All work and no play makes Renee a homicidal joy! Wait, no, that's not right. There are real limits to how long the crunch is fun and when it stops being fun, productivity and mood both plummet. Which leads to the next strategy: simplify everything. I create rubrics for grading the major assignments which include checklists bolstered by areas to add comments, simplifying the grading process for projects. In class, I cut down on new ideas, cycling back to ones that didn't reach everyone the first time and interjecting review of old material for the end. At home, I cook simpler meals, reduce hobby time, and set aside personal and professional development projects for a few weeks.


But, that can start to feel like a trap. When life is streamlined down to a cycle of work/food/hygiene/sleep/repeat, the sheer repetition can become crushing. So, I go for walks.  I have a dog, so I get to give myself points for being a good pet owner by giving him attention and exercise, which makes me feel productive even when I'm taking a bit of time for myself. More importantly, the walk itself provides a break while simultaneously offering tremendous benefit. 

I stretch my legs, work the kinks out of my back and hands, increase my metabolism and blood flow, and break up the monotony of grading. But, because I'm still thinking about the work when I start out, I mull over lesson plans, that day's classes, and course development ideas until my mind starts to drift. That's when I know I'm relaxing. And, when I get back, all that increased blood flow has usually cleared my head, opened my creativity, and restored my focus.


When, despite my best efforts and the support of my partner, friends, colleagues, and equally-beset students doesn't fully alleviate the anxiety I tend to fall back into the perennial fear of failure.
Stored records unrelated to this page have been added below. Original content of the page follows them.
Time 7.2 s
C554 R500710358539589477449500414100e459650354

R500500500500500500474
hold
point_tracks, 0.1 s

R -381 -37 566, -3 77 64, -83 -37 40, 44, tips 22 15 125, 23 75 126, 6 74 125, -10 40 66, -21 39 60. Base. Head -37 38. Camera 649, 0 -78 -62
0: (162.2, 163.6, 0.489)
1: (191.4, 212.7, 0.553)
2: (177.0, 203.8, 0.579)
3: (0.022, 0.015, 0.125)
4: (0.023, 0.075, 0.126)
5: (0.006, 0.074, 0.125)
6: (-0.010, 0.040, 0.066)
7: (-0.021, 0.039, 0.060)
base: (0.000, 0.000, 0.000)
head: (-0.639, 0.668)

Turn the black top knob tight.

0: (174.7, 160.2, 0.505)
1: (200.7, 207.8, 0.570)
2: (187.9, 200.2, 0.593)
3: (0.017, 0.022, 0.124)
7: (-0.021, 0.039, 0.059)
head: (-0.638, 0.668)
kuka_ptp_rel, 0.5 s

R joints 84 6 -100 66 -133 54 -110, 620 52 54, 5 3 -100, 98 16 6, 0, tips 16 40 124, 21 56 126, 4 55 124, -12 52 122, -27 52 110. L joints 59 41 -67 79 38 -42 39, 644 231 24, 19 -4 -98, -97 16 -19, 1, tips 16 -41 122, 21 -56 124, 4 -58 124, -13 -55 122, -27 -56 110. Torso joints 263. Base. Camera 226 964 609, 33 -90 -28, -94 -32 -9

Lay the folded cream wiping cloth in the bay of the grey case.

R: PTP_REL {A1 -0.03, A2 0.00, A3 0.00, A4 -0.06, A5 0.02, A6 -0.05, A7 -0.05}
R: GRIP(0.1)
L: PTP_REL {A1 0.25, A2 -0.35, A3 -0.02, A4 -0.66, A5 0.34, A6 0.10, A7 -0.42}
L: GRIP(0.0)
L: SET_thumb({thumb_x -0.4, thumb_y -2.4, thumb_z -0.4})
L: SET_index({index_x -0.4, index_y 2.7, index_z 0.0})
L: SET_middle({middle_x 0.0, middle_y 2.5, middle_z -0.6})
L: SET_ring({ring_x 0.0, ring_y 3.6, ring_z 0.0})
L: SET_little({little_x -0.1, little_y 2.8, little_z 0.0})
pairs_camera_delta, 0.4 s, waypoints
More than the long hours and heavy work load that comes from being a seasonal (adjunct) employee in a seasonally-cyclic profession, it's this fear that can lead to my being a Negative Nee. 

For this, I have only two solutions that really help. The first is: do the work.  Procrastination is always a temptation, but the work will still have to be done. I try to remind myself of this. Sometimes I succeed. But, when it gets tight, I just put my head down and work. The hours pass, the papers get graded. Tomorrow comes.


The fall-back, final effort is this: walk away. I try to set manageable goals. When I meet them, I can be done for the day and feel good about my progress. Then I let myself be done. No matter how much must be done, sometimes I think we all hit the wall and it's just OVER. And, I've learned, that's fine. Sometimes, I reach the end of what I can do, not forever, but definitely for now. When that time comes, it's best to leave off and do something else. The work will be there again in an hour, or a day, when I find my mojo again.